Dilansir kantor berita AFP, Rabu (29/3/2023), badan mata-mata domestik Inggris, MI5 menilai bahwa risiko serangan telah berubah dari "substansial" menjadi "parah", yang berarti sebuah insiden dinilai "sangat mungkin terjadi", kata Sekretaris Irlandia Utara Chris Heaton-Harris.
Irlandia Utara mengalami tiga dekade konflik sektarian atas pemerintahan Inggris, yang dikenal sebagai "The Troubles", yang merenggut sekitar 3.500 nyawa.
Namun provinsi tersebut berubah sejak Perjanjian Jumat Agung diadopsi pada 10 April 1998.

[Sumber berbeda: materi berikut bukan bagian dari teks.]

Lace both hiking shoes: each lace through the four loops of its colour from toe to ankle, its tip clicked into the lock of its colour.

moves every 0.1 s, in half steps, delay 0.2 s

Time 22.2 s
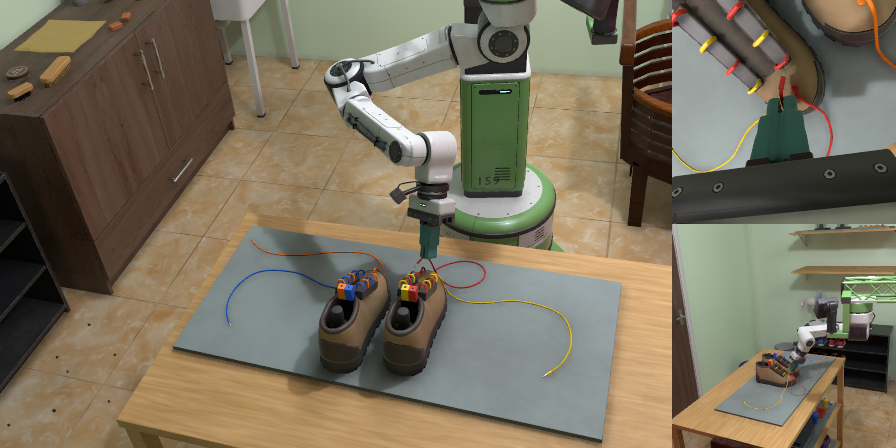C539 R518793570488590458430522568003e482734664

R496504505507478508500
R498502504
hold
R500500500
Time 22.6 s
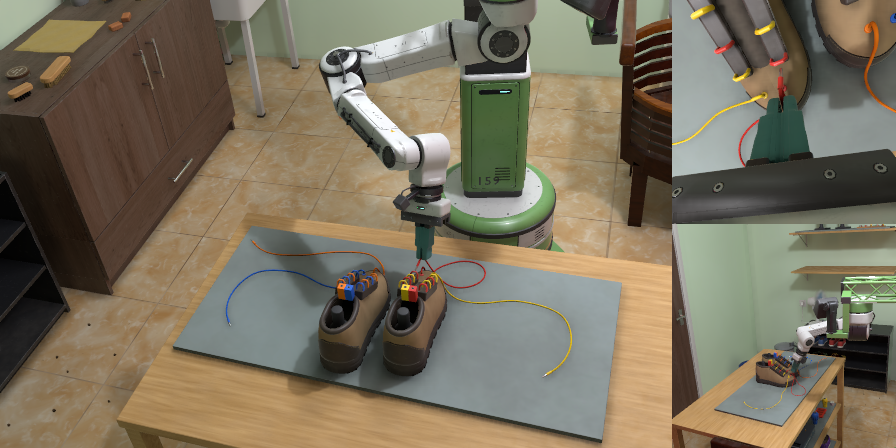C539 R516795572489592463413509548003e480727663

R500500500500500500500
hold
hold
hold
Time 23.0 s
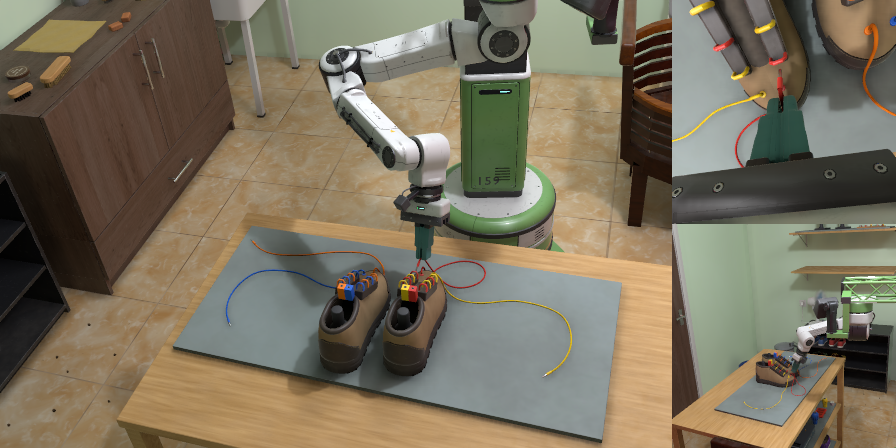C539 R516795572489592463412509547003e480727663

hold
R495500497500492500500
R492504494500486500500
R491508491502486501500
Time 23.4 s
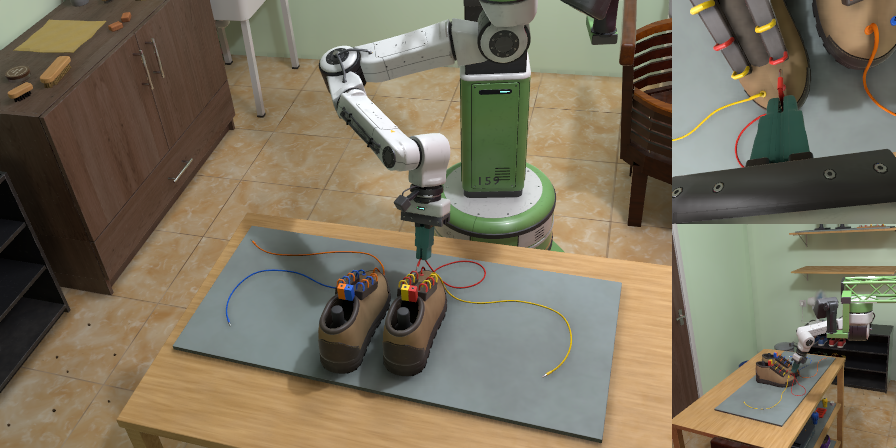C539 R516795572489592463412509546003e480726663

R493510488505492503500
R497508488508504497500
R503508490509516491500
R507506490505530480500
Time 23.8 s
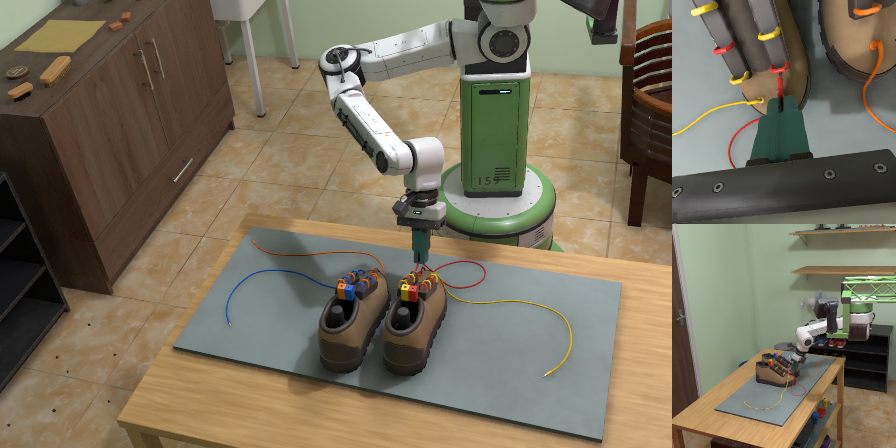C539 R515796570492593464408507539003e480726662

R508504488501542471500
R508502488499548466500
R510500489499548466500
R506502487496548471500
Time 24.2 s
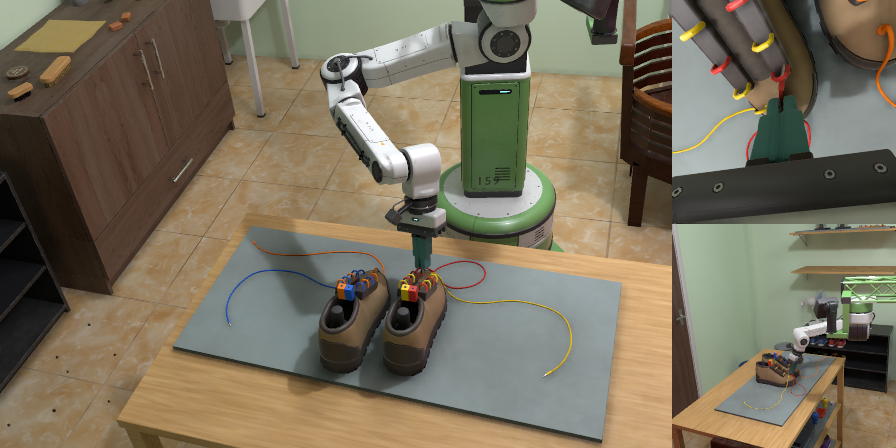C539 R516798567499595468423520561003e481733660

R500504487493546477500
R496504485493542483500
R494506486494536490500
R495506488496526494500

"Namun, sejumlah kecil orang tetap bertekad untuk merugikan komunitas kami melalui tindakan kekerasan bermotif politik," kata Heaton-Harris kepada parlemen.

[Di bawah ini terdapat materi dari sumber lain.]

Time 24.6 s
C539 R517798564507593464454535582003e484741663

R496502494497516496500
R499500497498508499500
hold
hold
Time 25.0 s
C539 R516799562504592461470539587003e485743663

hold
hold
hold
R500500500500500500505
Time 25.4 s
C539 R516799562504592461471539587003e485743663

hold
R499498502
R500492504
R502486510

Dia mendesak masyarakat untuk "tetap waspada, tetapi tidak khawatir" atas pengumuman peningkatan level ancaman teror tersebut.
Pengumuman ini disampaikan setelah seorang petugas polisi terluka parah usai ditembak di depan putranya bulan lalu. Sebelumnya pada November tahun lalu, terjadi serangan bom yang gagal terhadap dua petugas.
Kedua serangan tersebut dituding dilakukan oleh kelompok militan pembangkang yang disebut "New IRA", yang menginginkan reunifikasi dengan Republik Irlandia.